Generation of cell-to-cell signals in quorum sensing: acyl homoserine lactone synthase activity of a purified Vibrio fischeri LuxI protein.

作者信息

Schaefer A L, Val D L, Hanzelka B L, Cronan J E, Greenberg E P

机构信息

Department of Microbiology, University of Iowa, Iowa City 52242, USA.

出版信息

Proc Natl Acad Sci U S A. 1996 Sep 3;93(18):9505-9. doi: 10.1073/pnas.93.18.9505.

Abstract

Many bacteria use acyl homoserine lactone signals to monitor cell density in a type of gene regulation termed quorum sensing and response. Synthesis of these signals is directed by homologs of the luxi gene of Vibrio fischeri. This communication resolves two critical issues concerning the synthesis of the V. fischeri signal. (i) The luxI product is directly involved in signal synthesis-the protein is an acyl homoserine lactone synthase; and (ii) the substrates for acyl homoserine lactone synthesis are not amino acids from biosynthetic pathways or fatty acid degradation products, but rather they are S-adenosylmethionine (SAM) and an acylated acyl carrier protein (ACP) from the fatty acid biosynthesis pathway. We purified a maltose binding protein-LuxI fusion polypeptide and showed that, when provided with the appropriate substrates, it catalyzes the synthesis of an acyl homoserine lactone. In V. fischeri, luxi directs the synthesis of N-(3-oxohexanoyl) homoserine lactone and hexanoyl homoserine lactone. The purified maltose binding protein-LuxI fusion protein catalyzes the synthesis of hexanoyl homoserine lactone from hexanoyl-ACP and SAM. There is a high level of specificity for hexanoyl-ACP over ACPs with differing acyl group lengths, and hexanoyl homoserine lactone was not synthesized when SAM was replaced with other amino acids, such as methionine, S-adenosylhomocysteine, homoserine, or homoserine lactone, or when hexanoyl-SAM was provided as the substrate.

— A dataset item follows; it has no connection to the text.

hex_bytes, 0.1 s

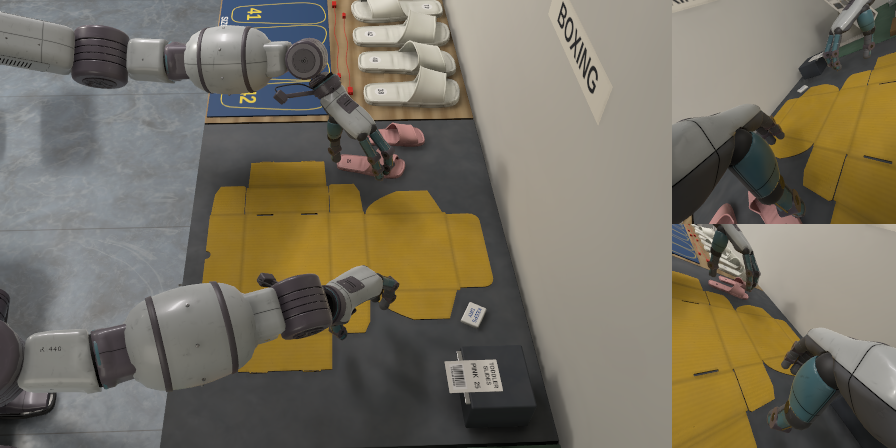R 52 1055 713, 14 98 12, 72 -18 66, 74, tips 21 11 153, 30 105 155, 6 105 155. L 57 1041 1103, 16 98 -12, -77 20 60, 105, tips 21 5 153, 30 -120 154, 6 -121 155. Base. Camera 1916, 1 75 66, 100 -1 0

This provides direct evidence that the LuxI protein is an auto-inducer synthase that catalyzes the formation of an amide bond between SAM and a fatty acyl-ACP and then catalyzes the formation of the acyl homoserine lactone from the acyl-SAM intermediate.

摘要

许多细菌利用酰基高丝氨酸内酯信号来监测细胞密度,这是一种被称为群体感应和反应的基因调控类型。这些信号的合成由费氏弧菌luxI基因的同源物指导。本通讯解决了关于费氏弧菌信号合成的两个关键问题。(i)LuxI产物直接参与信号合成——该蛋白是一种酰基高丝氨酸内酯合酶;(ii)酰基高丝氨酸内酯合成的底物不是来自生物合成途径的氨基酸或脂肪酸降解产物,而是来自脂肪酸生物合成途径的S-腺苷甲硫氨酸(SAM)和酰化酰基载体蛋白(ACP)。我们纯化了一种麦芽糖结合蛋白-LuxI融合多肽,并表明,当提供合适的底物时,它催化酰基高丝氨酸内酯的合成。在费氏弧菌中,luxI指导N-(3-氧代己酰基)高丝氨酸内酯和己酰基高丝氨酸内酯的合成。纯化的麦芽糖结合蛋白-LuxI融合蛋白催化从己酰基-ACP和SAM合成己酰基高丝氨酸内酯。与具有不同酰基长度的ACP相比,对己酰基-ACP具有高度特异性,当SAM被其他氨基酸如甲硫氨酸、S-腺苷同型半胱氨酸、高丝氨酸或高丝氨酸内酯取代时,或者当提供己酰基-SAM作为底物时,不会合成己酰基高丝氨酸内酯。这提供了直接证据,证明LuxI蛋白是一种自诱导合酶,它催化SAM和脂肪酰基-ACP之间形成酰胺键,然后催化从酰基-SAM中间体形成酰基高丝氨酸内酯。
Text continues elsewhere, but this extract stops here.